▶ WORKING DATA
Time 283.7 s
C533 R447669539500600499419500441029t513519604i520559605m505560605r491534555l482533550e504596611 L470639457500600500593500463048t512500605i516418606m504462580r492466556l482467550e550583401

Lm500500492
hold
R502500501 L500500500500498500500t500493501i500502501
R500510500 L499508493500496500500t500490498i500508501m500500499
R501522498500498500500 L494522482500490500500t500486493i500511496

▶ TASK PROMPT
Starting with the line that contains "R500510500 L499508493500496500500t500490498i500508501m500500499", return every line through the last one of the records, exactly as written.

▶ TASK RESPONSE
R500510500 L499508493500496500500t500490498i500508501m500500499
R501522498500498500500 L494522482500490500500t500486493i500511496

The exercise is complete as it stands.